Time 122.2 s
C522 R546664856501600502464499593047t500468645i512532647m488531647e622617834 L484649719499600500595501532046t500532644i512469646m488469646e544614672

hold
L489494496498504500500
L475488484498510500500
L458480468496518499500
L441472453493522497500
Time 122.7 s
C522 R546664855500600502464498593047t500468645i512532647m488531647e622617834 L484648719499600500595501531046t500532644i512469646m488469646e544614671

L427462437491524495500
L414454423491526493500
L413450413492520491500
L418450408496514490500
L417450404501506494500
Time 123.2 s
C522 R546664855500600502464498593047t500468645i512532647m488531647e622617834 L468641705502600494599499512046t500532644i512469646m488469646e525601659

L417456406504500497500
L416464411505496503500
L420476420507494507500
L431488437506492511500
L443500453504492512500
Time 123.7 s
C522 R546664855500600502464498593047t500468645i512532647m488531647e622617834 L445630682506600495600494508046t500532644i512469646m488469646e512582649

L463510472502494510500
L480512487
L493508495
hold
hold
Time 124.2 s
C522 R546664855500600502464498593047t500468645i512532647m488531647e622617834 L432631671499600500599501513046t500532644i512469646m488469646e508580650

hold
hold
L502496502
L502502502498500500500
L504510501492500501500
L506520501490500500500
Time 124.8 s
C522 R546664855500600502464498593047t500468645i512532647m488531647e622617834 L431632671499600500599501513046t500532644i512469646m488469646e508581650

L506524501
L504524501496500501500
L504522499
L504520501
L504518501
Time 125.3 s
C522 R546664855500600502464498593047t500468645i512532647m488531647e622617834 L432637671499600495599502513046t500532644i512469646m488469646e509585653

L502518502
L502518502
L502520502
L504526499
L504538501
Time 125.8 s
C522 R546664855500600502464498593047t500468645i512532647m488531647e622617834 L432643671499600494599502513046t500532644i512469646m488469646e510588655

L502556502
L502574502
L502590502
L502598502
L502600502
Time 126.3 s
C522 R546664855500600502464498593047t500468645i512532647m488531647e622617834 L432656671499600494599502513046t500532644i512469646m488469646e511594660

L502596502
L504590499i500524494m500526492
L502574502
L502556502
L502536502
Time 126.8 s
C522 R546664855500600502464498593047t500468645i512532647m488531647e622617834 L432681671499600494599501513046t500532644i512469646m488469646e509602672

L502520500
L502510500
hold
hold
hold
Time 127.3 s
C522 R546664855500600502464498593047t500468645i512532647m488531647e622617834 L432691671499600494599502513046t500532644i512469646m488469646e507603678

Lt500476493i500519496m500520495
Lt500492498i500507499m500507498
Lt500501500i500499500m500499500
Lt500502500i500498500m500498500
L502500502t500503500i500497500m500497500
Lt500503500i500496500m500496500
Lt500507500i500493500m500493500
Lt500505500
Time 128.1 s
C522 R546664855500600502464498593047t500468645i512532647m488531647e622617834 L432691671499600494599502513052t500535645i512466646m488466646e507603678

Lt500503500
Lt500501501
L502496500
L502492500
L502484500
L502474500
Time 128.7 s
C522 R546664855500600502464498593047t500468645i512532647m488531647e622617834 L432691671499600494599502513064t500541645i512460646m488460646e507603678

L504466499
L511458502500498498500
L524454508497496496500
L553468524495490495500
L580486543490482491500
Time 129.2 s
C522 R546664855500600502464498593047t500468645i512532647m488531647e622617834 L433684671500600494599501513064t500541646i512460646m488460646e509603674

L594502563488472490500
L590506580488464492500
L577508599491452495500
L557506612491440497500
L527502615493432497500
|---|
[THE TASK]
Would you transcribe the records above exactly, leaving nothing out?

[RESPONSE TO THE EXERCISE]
Time 122.2 s
C522 R546664856501600502464499593047t500468645i512532647m488531647e622617834 L484649719499600500595501532046t500532644i512469646m488469646e544614672

hold
L489494496498504500500
L475488484498510500500
L458480468496518499500
L441472453493522497500
Time 122.7 s
C522 R546664855500600502464498593047t500468645i512532647m488531647e622617834 L484648719499600500595501531046t500532644i512469646m488469646e544614671

L427462437491524495500
L414454423491526493500
L413450413492520491500
L418450408496514490500
L417450404501506494500
Time 123.2 s
C522 R546664855500600502464498593047t500468645i512532647m488531647e622617834 L468641705502600494599499512046t500532644i512469646m488469646e525601659

L417456406504500497500
L416464411505496503500
L420476420507494507500
L431488437506492511500
L443500453504492512500
Time 123.7 s
C522 R546664855500600502464498593047t500468645i512532647m488531647e622617834 L445630682506600495600494508046t500532644i512469646m488469646e512582649

L463510472502494510500
L480512487
L493508495
hold
hold
Time 124.2 s
C522 R546664855500600502464498593047t500468645i512532647m488531647e622617834 L432631671499600500599501513046t500532644i512469646m488469646e508580650

hold
hold
L502496502
L502502502498500500500
L504510501492500501500
L506520501490500500500
Time 124.8 s
C522 R546664855500600502464498593047t500468645i512532647m488531647e622617834 L431632671499600500599501513046t500532644i512469646m488469646e508581650

L506524501
L504524501496500501500
L504522499
L504520501
L504518501
Time 125.3 s
C522 R546664855500600502464498593047t500468645i512532647m488531647e622617834 L432637671499600495599502513046t500532644i512469646m488469646e509585653

L502518502
L502518502
L502520502
L504526499
L504538501
Time 125.8 s
C522 R546664855500600502464498593047t500468645i512532647m488531647e622617834 L432643671499600494599502513046t500532644i512469646m488469646e510588655

L502556502
L502574502
L502590502
L502598502
L502600502
Time 126.3 s
C522 R546664855500600502464498593047t500468645i512532647m488531647e622617834 L432656671499600494599502513046t500532644i512469646m488469646e511594660

L502596502
L504590499i500524494m500526492
L502574502
L502556502
L502536502
Time 126.8 s
C522 R546664855500600502464498593047t500468645i512532647m488531647e622617834 L432681671499600494599501513046t500532644i512469646m488469646e509602672

L502520500
L502510500
hold
hold
hold
Time 127.3 s
C522 R546664855500600502464498593047t500468645i512532647m488531647e622617834 L432691671499600494599502513046t500532644i512469646m488469646e507603678

Lt500476493i500519496m500520495
Lt500492498i500507499m500507498
Lt500501500i500499500m500499500
Lt500502500i500498500m500498500
L502500502t500503500i500497500m500497500
Lt500503500i500496500m500496500
Lt500507500i500493500m500493500
Lt500505500
Time 128.1 s
C522 R546664855500600502464498593047t500468645i512532647m488531647e622617834 L432691671499600494599502513052t500535645i512466646m488466646e507603678

Lt500503500
Lt500501501
L502496500
L502492500
L502484500
L502474500
Time 128.7 s
C522 R546664855500600502464498593047t500468645i512532647m488531647e622617834 L432691671499600494599502513064t500541645i512460646m488460646e507603678

L504466499
L511458502500498498500
L524454508497496496500
L553468524495490495500
L580486543490482491500
Time 129.2 s
C522 R546664855500600502464498593047t500468645i512532647m488531647e622617834 L433684671500600494599501513064t500541646i512460646m488460646e509603674

L594502563488472490500
L590506580488464492500
L577508599491452495500
L557506612491440497500
L527502615493432497500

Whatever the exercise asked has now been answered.